BOSTON — Jackie cocks her head to one side, trying to recall the first clue that her daughter Natalie wanted to try life as a boy.

"I found something on my Amazon account," Jackie says. "She had used my Amazon account to buy a binder, so I thought it was a binder for school.”

Jackie giggles as she remembers mentioning the bill to Nate.

Nate Piracini at his home in Boston. (Jesse Costa/WBUR)
Nate at his home in Boston. (Jesse Costa/WBUR)

"'Oh, you should tell me,' " Jackie says she told Nate. "'I go to Staples all the time. I’ll get you some binders.' "

Nate muttered something about it being a different kind of binder.

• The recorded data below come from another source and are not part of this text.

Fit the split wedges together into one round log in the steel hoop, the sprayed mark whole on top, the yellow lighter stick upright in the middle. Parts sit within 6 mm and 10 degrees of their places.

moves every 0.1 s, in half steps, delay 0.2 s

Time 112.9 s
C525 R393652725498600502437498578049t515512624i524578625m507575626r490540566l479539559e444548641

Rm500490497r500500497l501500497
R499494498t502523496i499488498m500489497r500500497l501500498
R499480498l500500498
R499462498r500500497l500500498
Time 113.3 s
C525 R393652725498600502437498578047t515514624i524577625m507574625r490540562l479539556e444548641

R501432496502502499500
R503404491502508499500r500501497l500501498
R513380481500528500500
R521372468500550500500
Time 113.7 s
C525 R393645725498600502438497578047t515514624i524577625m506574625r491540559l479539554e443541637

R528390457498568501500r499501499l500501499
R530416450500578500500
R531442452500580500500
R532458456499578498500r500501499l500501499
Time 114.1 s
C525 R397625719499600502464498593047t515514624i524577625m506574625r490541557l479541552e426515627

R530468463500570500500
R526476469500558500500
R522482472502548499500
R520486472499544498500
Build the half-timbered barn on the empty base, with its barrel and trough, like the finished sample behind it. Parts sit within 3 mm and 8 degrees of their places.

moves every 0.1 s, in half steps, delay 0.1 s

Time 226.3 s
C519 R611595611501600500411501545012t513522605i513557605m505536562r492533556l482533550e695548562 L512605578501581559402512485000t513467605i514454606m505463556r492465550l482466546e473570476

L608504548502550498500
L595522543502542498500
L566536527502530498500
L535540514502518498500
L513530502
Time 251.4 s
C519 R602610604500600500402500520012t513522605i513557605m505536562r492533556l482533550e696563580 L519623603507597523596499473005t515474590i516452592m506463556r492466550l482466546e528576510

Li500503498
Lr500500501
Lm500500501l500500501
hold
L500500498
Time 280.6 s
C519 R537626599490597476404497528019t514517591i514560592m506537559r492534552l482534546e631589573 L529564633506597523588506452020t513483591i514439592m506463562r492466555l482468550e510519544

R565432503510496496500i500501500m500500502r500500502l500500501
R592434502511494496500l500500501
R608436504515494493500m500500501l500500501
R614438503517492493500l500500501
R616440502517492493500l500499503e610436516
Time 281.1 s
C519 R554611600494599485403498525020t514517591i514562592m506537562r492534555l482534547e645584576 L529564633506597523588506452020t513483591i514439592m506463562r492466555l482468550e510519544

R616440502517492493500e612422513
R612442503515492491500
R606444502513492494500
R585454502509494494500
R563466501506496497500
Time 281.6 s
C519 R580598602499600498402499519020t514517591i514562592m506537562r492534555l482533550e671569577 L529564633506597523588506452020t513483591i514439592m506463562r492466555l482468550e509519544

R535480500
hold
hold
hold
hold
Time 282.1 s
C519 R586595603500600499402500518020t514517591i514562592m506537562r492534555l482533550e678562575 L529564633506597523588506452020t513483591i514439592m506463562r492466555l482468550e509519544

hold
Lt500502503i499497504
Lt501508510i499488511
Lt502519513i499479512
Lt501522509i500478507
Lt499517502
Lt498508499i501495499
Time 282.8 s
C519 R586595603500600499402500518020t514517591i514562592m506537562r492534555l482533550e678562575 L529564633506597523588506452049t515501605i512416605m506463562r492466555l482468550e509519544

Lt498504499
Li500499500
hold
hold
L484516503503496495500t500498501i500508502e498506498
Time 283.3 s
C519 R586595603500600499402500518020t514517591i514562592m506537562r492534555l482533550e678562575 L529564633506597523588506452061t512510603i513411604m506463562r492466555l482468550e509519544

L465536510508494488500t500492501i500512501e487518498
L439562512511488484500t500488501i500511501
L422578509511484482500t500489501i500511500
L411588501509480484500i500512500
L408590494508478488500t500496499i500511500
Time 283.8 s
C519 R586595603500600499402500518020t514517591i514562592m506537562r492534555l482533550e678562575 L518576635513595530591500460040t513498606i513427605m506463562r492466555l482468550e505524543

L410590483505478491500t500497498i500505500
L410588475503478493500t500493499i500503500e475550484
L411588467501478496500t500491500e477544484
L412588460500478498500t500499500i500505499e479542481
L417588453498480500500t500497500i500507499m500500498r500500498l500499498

Then Jackie noticed the charge: $39.95. The product link opened to a picture of a female wearing a thick elastic band that made her chest nearly flat. Breast binders are a common early step for females transitioning to male, but they come with health risks.

Dr. Ralph Vetters, who treats transgender teens at the Sidney Borum Jr. Health Center in Boston, says binders make breathing more difficult, increase the risk for lung infections and, "by compressing the breasts, they can cause a sort of fibrosis. Scars may be a word for it. It hurts."

The alternative for transgender men — females transitioning to male — is surgery that pulls tissue out of the breast. The procedure costs $5,000 to $10,000 and is only covered by a handful of employers in Massachusetts. (Harvard University, where both of Nate's parents work, covers transgender medical procedures.)

Teenagers need a parent’s permission for surgery and any other transgender medical treatment before the age of 18. Some doctors refuse to help patients of any age make such a fundamental change. Leonard Glantz, who teaches bioethics at the Boston University School of Public Health, says the main concern is surgery that removes a healthy penis, ovaries or breasts.

"Is it surgery to fix a medical condition?" Glantz says, explaining the dilemma for many physicians. "Is it some form of cosmetic surgery, or is it mutilation?"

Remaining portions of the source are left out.